We complain when we can’t get rid of gov employees and we complain when the management tries to do their jobs and actually get these hot heads off our payroll and off the streets. Lopez doesn’t deserve a dime.


Lopez may have been a bad cop but that doesn’t change the fact the Copsey and Grover Beach officials went about getting rid if him in way as to not limit the exposure to Grover Beach taxpayers wallets. Maybe Copsey wasn’t able to do both jobs properly, (everyone knows that back up city manger fiasco was nothing more than pension and salary robbery), as since he was(and still is) being paid perhaps he should return some of that money to help pay back for his failures.


Easy solution….make public employee unions Illegal….ban them…..


Public employee unions (yes they do have flaws, but what system is perfect) are the only defense against prideful administrators, violations of rights and improper acts taken by higher ups. Ban them? No. Regulate them? Of course. But the blanket proposition is equal to saying “bad defense attorneys”….if YOU were being abused or oppressed, you would want help defending yourself.


Cindy how would you know “if they were trying to get rid of Lopez, it’s because….”? It’s righteous opinions like that which lead to administrators making these self-serving dictatorial actions that cost tax payers millions. Officers that are “hot heads” do not routinely get selected as “officer of the year”. Based on the information we know, Lopez received a decision both from an arbitrator (aka a neutral party) AND a court Justice (also a neutral party provided with ALL the facts) to be reinstated. Pride is the only following act on the part of Copsey and administrators. If a judge makes a ruling, that ruling is to be respected and we move on because we trust in our court system to evaluate the FACTS that not everyone is privy to and make an intelligent and just ruling. That ruling is to be respected and not undermined by ANYone, regardless of the person’s perceived relevance or power.

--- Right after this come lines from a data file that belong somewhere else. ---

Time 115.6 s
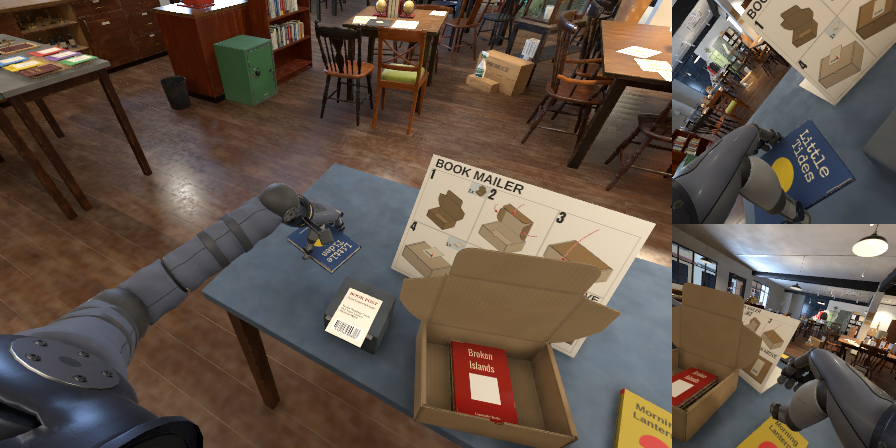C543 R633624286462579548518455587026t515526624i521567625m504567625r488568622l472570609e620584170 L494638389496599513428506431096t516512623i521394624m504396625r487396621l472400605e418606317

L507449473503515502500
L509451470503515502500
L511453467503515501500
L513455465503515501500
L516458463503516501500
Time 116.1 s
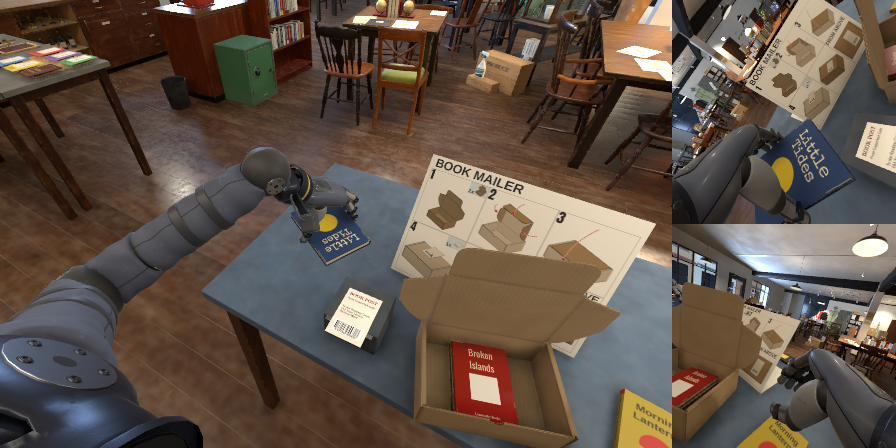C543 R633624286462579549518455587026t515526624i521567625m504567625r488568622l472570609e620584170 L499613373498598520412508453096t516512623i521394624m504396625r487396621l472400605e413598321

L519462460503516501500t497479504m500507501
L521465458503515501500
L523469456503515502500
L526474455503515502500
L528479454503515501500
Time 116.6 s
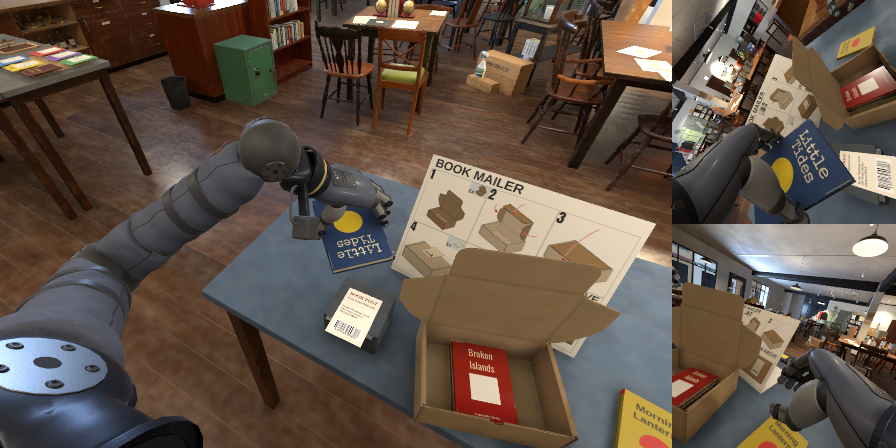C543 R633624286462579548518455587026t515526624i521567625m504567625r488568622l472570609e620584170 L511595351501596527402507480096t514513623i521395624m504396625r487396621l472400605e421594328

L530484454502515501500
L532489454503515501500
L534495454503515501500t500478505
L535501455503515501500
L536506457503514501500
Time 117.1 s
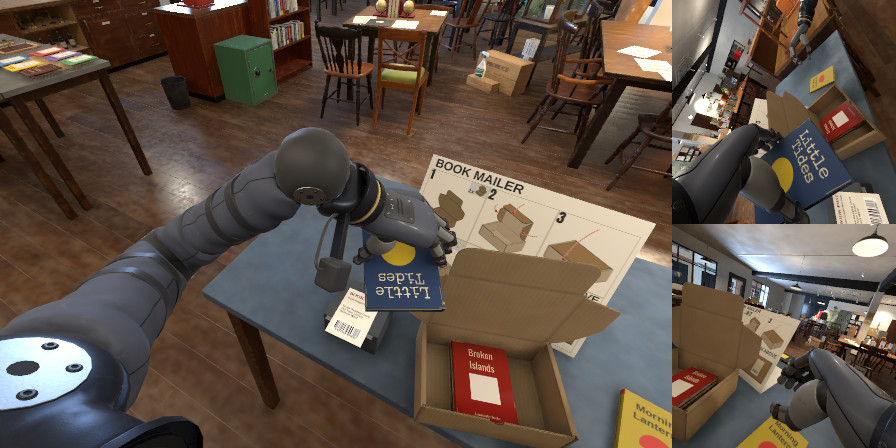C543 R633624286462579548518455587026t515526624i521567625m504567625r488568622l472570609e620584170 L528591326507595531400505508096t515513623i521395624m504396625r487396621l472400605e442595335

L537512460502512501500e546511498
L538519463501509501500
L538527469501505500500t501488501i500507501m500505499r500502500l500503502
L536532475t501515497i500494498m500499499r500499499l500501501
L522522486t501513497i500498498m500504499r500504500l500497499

Undermining a ruling by trying to create a “workaround” by conducting a fitness for duty examination….especially in which the originating decision maker that decided to terminate (that was overturned by a court justice) is providing biasing information to the exam conductor….is neither fair, legal or professional. Essentially Copsey is saying “I don’t care what you think Judge, I don’t want this guy here”…and that is completely unacceptable. What if you were the employee and even after the facts were presented and you were exonerated, a prideful superior continued to find workarounds to achieve a personal goal to cause harm to you professionally or personally? You would spend all of the time and money to seek justice, receive justice and then still be oppressed and you wouldn’t feel entitled to some form of justice? I strongly doubt that. You need to leave your personal bias and opinions at home because if it had happened to you I’m sure you would be hoping that a court ruling would clear your good name and you would expect that to stand in the face of all those opinionated people and administrators that “don’t like it”. It’s the law and it should be respected, otherwise why the hell have the system to begin with.


In 2010, Lopez was dispatched to the report of a man kidnapping a baby from a store parking lot. When Lopez arrived at the man’s home, the suspect was locked in a detached garage. Lopez kicked in the door and entered the dark garage to find the man sitting in his vehicle holding the baby.

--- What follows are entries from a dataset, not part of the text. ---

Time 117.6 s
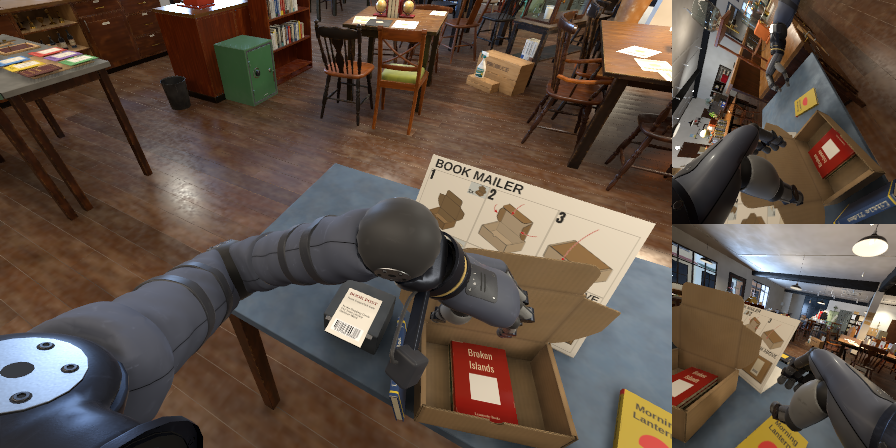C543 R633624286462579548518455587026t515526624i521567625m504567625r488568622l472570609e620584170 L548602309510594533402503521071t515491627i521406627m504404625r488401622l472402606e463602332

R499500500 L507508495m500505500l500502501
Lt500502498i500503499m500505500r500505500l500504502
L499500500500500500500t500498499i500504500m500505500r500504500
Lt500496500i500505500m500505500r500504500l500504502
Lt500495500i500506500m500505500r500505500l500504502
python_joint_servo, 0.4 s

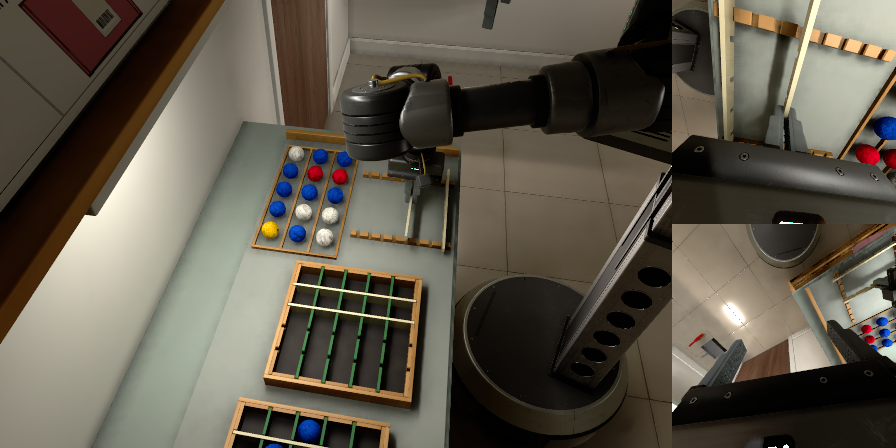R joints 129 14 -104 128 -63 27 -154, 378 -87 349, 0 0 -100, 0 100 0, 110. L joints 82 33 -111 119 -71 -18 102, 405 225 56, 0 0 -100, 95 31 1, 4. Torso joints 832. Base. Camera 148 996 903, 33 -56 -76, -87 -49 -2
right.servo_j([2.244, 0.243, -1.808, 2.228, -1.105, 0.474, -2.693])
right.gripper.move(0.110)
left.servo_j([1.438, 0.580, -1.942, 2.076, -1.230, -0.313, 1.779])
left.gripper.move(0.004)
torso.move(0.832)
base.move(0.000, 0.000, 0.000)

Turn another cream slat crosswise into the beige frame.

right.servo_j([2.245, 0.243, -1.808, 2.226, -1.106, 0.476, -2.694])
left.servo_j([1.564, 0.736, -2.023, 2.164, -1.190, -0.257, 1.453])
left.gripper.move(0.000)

Lopez said from his view he thought the man was not complying with his order to release the baby and was pulling away from another officer. He pulled his taser, which included a light and a recorder, and fired at the suspect. The shot bounced off the suspect’s jacket.


A video of the incident shows the man was handing the baby to the other officer when Lopez fired the shot.

—————–

How does this make any sense? If Lopez kicked in the door to find the man sitting in his vehicle holding the baby, how did another officer get in there to have the man handing off the baby to the other officer?


Ya think you might have skipped a few details? Like all of them?